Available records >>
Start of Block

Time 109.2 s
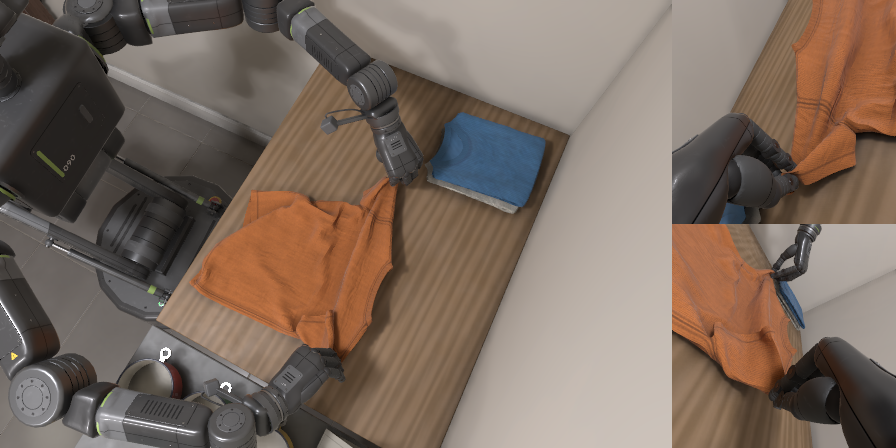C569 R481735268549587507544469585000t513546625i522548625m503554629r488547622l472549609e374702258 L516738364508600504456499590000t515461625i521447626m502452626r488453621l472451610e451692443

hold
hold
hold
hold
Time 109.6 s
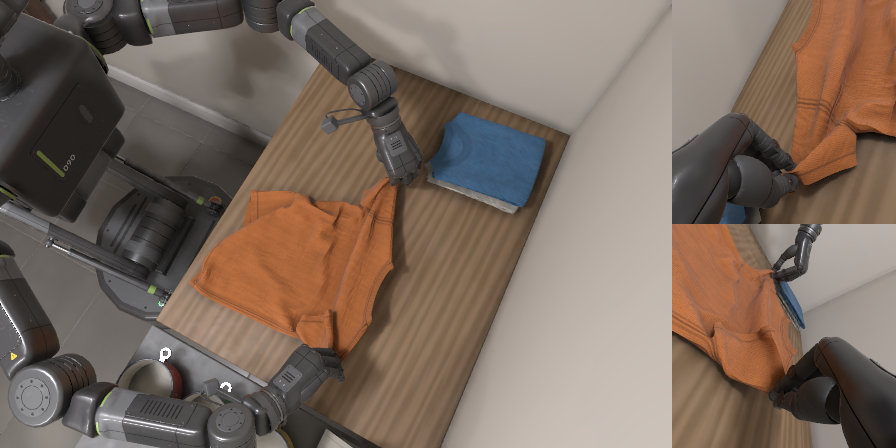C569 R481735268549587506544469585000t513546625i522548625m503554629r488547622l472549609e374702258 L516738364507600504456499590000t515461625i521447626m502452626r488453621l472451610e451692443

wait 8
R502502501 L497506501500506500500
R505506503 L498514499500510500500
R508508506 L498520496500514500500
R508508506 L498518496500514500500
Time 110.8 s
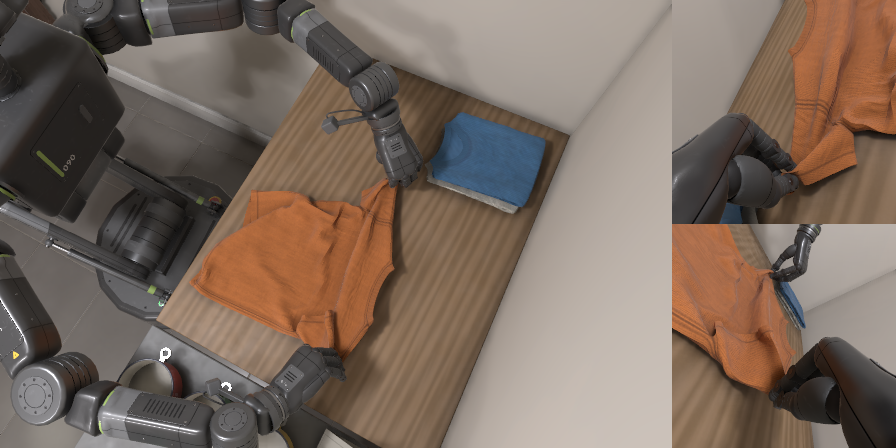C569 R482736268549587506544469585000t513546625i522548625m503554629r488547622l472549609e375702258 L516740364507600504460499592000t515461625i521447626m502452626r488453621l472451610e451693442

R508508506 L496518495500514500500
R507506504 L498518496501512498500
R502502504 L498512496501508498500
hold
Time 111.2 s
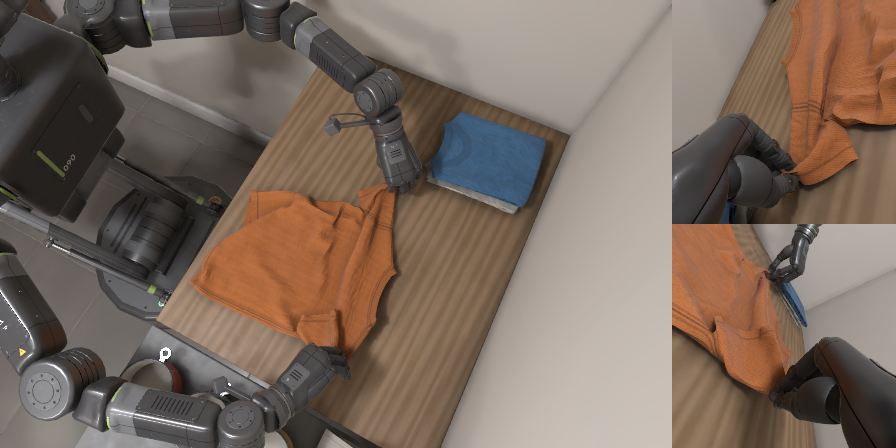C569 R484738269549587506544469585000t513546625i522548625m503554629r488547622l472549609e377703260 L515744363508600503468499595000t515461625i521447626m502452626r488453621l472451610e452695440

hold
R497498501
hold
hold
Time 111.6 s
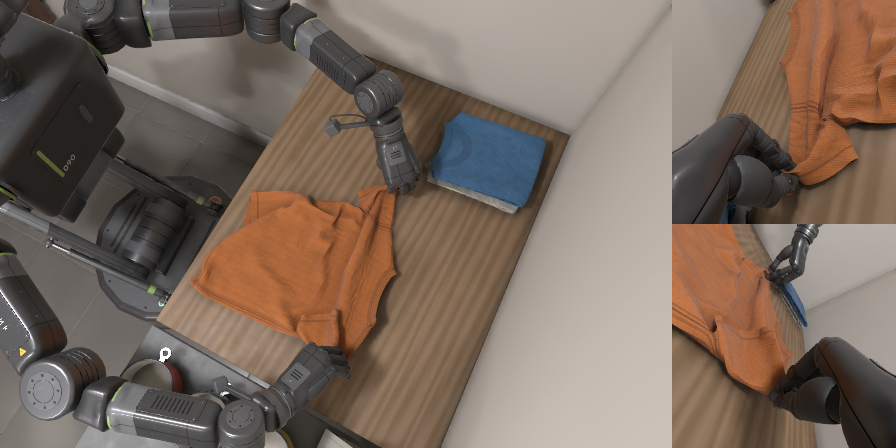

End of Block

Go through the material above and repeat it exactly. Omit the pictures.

Time 109.2 s
C569 R481735268549587507544469585000t513546625i522548625m503554629r488547622l472549609e374702258 L516738364508600504456499590000t515461625i521447626m502452626r488453621l472451610e451692443

hold
hold
hold
hold
Time 109.6 s
C569 R481735268549587506544469585000t513546625i522548625m503554629r488547622l472549609e374702258 L516738364507600504456499590000t515461625i521447626m502452626r488453621l472451610e451692443

wait 8
R502502501 L497506501500506500500
R505506503 L498514499500510500500
R508508506 L498520496500514500500
R508508506 L498518496500514500500
Time 110.8 s
C569 R482736268549587506544469585000t513546625i522548625m503554629r488547622l472549609e375702258 L516740364507600504460499592000t515461625i521447626m502452626r488453621l472451610e451693442

R508508506 L496518495500514500500
R507506504 L498518496501512498500
R502502504 L498512496501508498500
hold
Time 111.2 s
C569 R484738269549587506544469585000t513546625i522548625m503554629r488547622l472549609e377703260 L515744363508600503468499595000t515461625i521447626m502452626r488453621l472451610e452695440

hold
R497498501
hold
hold
Time 111.6 s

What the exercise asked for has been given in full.